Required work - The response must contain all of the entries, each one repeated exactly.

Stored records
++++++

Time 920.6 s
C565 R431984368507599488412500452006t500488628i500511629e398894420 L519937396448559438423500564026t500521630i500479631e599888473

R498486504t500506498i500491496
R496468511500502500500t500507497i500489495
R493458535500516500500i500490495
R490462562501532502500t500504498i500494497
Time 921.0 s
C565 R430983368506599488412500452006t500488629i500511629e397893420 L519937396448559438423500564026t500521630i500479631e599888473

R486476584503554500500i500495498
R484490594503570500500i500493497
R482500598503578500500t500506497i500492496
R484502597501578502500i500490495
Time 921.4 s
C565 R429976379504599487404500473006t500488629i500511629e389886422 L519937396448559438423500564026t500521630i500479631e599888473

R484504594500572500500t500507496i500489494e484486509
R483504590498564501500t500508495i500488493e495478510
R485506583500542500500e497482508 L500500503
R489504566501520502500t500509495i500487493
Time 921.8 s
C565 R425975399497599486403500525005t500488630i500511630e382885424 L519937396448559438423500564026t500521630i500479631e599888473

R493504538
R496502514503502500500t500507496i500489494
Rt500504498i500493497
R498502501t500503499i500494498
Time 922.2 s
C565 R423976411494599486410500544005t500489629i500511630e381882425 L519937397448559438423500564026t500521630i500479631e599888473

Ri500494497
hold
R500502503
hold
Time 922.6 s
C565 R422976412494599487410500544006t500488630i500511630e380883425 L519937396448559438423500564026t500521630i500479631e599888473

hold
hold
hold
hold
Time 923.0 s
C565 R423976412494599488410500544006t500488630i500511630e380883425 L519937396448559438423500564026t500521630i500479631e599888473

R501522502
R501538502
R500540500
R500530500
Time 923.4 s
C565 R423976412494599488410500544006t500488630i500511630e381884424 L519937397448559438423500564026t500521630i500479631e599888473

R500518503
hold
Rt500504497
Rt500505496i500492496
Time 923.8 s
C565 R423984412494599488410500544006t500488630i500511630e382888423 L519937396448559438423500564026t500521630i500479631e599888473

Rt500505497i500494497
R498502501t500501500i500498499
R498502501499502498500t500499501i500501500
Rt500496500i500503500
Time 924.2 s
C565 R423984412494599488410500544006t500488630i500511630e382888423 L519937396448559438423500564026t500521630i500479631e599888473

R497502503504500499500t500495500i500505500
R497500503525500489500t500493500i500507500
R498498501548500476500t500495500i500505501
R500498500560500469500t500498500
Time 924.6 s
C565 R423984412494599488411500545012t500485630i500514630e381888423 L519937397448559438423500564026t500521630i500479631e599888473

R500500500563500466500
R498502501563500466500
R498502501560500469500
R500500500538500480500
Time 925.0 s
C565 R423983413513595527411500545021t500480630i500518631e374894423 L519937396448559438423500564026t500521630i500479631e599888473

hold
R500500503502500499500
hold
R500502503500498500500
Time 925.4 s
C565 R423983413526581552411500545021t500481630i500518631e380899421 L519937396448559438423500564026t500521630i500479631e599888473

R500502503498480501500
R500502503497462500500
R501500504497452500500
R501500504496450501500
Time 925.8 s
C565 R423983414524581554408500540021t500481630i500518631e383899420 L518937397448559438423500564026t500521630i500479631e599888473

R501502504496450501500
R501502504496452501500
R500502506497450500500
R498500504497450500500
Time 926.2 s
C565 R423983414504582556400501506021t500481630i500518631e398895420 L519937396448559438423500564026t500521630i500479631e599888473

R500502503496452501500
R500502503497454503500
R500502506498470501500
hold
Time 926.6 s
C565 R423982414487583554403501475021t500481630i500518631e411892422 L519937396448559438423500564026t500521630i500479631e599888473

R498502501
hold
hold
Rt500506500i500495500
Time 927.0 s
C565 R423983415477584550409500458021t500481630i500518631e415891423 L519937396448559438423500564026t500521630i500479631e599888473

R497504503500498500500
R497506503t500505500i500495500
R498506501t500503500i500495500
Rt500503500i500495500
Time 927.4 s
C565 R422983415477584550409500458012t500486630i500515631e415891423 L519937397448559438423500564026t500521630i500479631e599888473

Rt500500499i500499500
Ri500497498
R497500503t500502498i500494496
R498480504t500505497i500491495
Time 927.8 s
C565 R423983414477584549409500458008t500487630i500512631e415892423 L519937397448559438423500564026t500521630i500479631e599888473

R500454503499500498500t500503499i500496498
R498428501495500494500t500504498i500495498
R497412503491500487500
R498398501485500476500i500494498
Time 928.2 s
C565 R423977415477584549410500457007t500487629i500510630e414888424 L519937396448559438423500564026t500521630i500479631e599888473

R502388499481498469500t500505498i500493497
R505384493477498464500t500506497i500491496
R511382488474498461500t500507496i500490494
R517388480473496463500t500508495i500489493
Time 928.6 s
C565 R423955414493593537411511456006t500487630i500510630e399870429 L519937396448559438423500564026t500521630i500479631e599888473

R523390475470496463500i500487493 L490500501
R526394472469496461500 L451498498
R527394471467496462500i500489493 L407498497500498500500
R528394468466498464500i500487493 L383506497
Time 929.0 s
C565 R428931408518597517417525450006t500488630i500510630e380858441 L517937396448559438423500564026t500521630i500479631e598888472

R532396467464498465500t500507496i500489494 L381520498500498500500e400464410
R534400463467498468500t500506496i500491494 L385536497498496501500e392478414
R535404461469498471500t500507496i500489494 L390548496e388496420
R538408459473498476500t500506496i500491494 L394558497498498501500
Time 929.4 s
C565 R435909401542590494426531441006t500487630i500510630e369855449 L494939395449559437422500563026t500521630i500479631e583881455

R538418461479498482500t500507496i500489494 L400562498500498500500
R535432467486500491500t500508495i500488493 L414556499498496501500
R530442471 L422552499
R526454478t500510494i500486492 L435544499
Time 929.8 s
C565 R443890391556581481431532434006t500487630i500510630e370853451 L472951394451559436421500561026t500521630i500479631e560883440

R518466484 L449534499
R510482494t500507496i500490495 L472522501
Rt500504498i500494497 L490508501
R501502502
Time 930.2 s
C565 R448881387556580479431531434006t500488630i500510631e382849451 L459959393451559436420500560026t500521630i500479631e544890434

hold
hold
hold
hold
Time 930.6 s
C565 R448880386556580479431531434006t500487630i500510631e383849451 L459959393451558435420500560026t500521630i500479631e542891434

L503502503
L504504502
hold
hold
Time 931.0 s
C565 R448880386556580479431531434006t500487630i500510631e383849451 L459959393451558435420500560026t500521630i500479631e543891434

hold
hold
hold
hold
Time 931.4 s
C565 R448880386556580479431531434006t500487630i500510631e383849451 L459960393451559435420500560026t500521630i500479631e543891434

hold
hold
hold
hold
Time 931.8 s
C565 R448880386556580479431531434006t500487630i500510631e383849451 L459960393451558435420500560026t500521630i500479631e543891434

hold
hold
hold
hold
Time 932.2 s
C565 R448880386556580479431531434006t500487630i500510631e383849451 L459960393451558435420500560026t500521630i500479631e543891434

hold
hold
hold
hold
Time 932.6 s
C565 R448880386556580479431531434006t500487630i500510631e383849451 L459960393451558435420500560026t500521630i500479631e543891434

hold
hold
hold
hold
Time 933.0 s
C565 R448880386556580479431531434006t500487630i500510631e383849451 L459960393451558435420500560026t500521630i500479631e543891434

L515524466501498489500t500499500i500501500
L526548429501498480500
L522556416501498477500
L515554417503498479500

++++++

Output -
Time 920.6 s
C565 R431984368507599488412500452006t500488628i500511629e398894420 L519937396448559438423500564026t500521630i500479631e599888473

R498486504t500506498i500491496
R496468511500502500500t500507497i500489495
R493458535500516500500i500490495
R490462562501532502500t500504498i500494497
Time 921.0 s
C565 R430983368506599488412500452006t500488629i500511629e397893420 L519937396448559438423500564026t500521630i500479631e599888473

R486476584503554500500i500495498
R484490594503570500500i500493497
R482500598503578500500t500506497i500492496
R484502597501578502500i500490495
Time 921.4 s
C565 R429976379504599487404500473006t500488629i500511629e389886422 L519937396448559438423500564026t500521630i500479631e599888473

R484504594500572500500t500507496i500489494e484486509
R483504590498564501500t500508495i500488493e495478510
R485506583500542500500e497482508 L500500503
R489504566501520502500t500509495i500487493
Time 921.8 s
C565 R425975399497599486403500525005t500488630i500511630e382885424 L519937396448559438423500564026t500521630i500479631e599888473

R493504538
R496502514503502500500t500507496i500489494
Rt500504498i500493497
R498502501t500503499i500494498
Time 922.2 s
C565 R423976411494599486410500544005t500489629i500511630e381882425 L519937397448559438423500564026t500521630i500479631e599888473

Ri500494497
hold
R500502503
hold
Time 922.6 s
C565 R422976412494599487410500544006t500488630i500511630e380883425 L519937396448559438423500564026t500521630i500479631e599888473

hold
hold
hold
hold
Time 923.0 s
C565 R423976412494599488410500544006t500488630i500511630e380883425 L519937396448559438423500564026t500521630i500479631e599888473

R501522502
R501538502
R500540500
R500530500
Time 923.4 s
C565 R423976412494599488410500544006t500488630i500511630e381884424 L519937397448559438423500564026t500521630i500479631e599888473

R500518503
hold
Rt500504497
Rt500505496i500492496
Time 923.8 s
C565 R423984412494599488410500544006t500488630i500511630e382888423 L519937396448559438423500564026t500521630i500479631e599888473

Rt500505497i500494497
R498502501t500501500i500498499
R498502501499502498500t500499501i500501500
Rt500496500i500503500
Time 924.2 s
C565 R423984412494599488410500544006t500488630i500511630e382888423 L519937396448559438423500564026t500521630i500479631e599888473

R497502503504500499500t500495500i500505500
R497500503525500489500t500493500i500507500
R498498501548500476500t500495500i500505501
R500498500560500469500t500498500
Time 924.6 s
C565 R423984412494599488411500545012t500485630i500514630e381888423 L519937397448559438423500564026t500521630i500479631e599888473

R500500500563500466500
R498502501563500466500
R498502501560500469500
R500500500538500480500
Time 925.0 s
C565 R423983413513595527411500545021t500480630i500518631e374894423 L519937396448559438423500564026t500521630i500479631e599888473

hold
R500500503502500499500
hold
R500502503500498500500
Time 925.4 s
C565 R423983413526581552411500545021t500481630i500518631e380899421 L519937396448559438423500564026t500521630i500479631e599888473

R500502503498480501500
R500502503497462500500
R501500504497452500500
R501500504496450501500
Time 925.8 s
C565 R423983414524581554408500540021t500481630i500518631e383899420 L518937397448559438423500564026t500521630i500479631e599888473

R501502504496450501500
R501502504496452501500
R500502506497450500500
R498500504497450500500
Time 926.2 s
C565 R423983414504582556400501506021t500481630i500518631e398895420 L519937396448559438423500564026t500521630i500479631e599888473

R500502503496452501500
R500502503497454503500
R500502506498470501500
hold
Time 926.6 s
C565 R423982414487583554403501475021t500481630i500518631e411892422 L519937396448559438423500564026t500521630i500479631e599888473

R498502501
hold
hold
Rt500506500i500495500
Time 927.0 s
C565 R423983415477584550409500458021t500481630i500518631e415891423 L519937396448559438423500564026t500521630i500479631e599888473

R497504503500498500500
R497506503t500505500i500495500
R498506501t500503500i500495500
Rt500503500i500495500
Time 927.4 s
C565 R422983415477584550409500458012t500486630i500515631e415891423 L519937397448559438423500564026t500521630i500479631e599888473

Rt500500499i500499500
Ri500497498
R497500503t500502498i500494496
R498480504t500505497i500491495
Time 927.8 s
C565 R423983414477584549409500458008t500487630i500512631e415892423 L519937397448559438423500564026t500521630i500479631e599888473

R500454503499500498500t500503499i500496498
R498428501495500494500t500504498i500495498
R497412503491500487500
R498398501485500476500i500494498
Time 928.2 s
C565 R423977415477584549410500457007t500487629i500510630e414888424 L519937396448559438423500564026t500521630i500479631e599888473

R502388499481498469500t500505498i500493497
R505384493477498464500t500506497i500491496
R511382488474498461500t500507496i500490494
R517388480473496463500t500508495i500489493
Time 928.6 s
C565 R423955414493593537411511456006t500487630i500510630e399870429 L519937396448559438423500564026t500521630i500479631e599888473

R523390475470496463500i500487493 L490500501
R526394472469496461500 L451498498
R527394471467496462500i500489493 L407498497500498500500
R528394468466498464500i500487493 L383506497
Time 929.0 s
C565 R428931408518597517417525450006t500488630i500510630e380858441 L517937396448559438423500564026t500521630i500479631e598888472

R532396467464498465500t500507496i500489494 L381520498500498500500e400464410
R534400463467498468500t500506496i500491494 L385536497498496501500e392478414
R535404461469498471500t500507496i500489494 L390548496e388496420
R538408459473498476500t500506496i500491494 L394558497498498501500
Time 929.4 s
C565 R435909401542590494426531441006t500487630i500510630e369855449 L494939395449559437422500563026t500521630i500479631e583881455

R538418461479498482500t500507496i500489494 L400562498500498500500
R535432467486500491500t500508495i500488493 L414556499498496501500
R530442471 L422552499
R526454478t500510494i500486492 L435544499
Time 929.8 s
C565 R443890391556581481431532434006t500487630i500510630e370853451 L472951394451559436421500561026t500521630i500479631e560883440

R518466484 L449534499
R510482494t500507496i500490495 L472522501
Rt500504498i500494497 L490508501
R501502502
Time 930.2 s
C565 R448881387556580479431531434006t500488630i500510631e382849451 L459959393451559436420500560026t500521630i500479631e544890434

hold
hold
hold
hold
Time 930.6 s
C565 R448880386556580479431531434006t500487630i500510631e383849451 L459959393451558435420500560026t500521630i500479631e542891434

L503502503
L504504502
hold
hold
Time 931.0 s
C565 R448880386556580479431531434006t500487630i500510631e383849451 L459959393451558435420500560026t500521630i500479631e543891434

hold
hold
hold
hold
Time 931.4 s
C565 R448880386556580479431531434006t500487630i500510631e383849451 L459960393451559435420500560026t500521630i500479631e543891434

hold
hold
hold
hold
Time 931.8 s
C565 R448880386556580479431531434006t500487630i500510631e383849451 L459960393451558435420500560026t500521630i500479631e543891434

hold
hold
hold
hold
Time 932.2 s
C565 R448880386556580479431531434006t500487630i500510631e383849451 L459960393451558435420500560026t500521630i500479631e543891434

hold
hold
hold
hold
Time 932.6 s
C565 R448880386556580479431531434006t500487630i500510631e383849451 L459960393451558435420500560026t500521630i500479631e543891434

hold
hold
hold
hold
Time 933.0 s
C565 R448880386556580479431531434006t500487630i500510631e383849451 L459960393451558435420500560026t500521630i500479631e543891434

L515524466501498489500t500499500i500501500
L526548429501498480500
L522556416501498477500
L515554417503498479500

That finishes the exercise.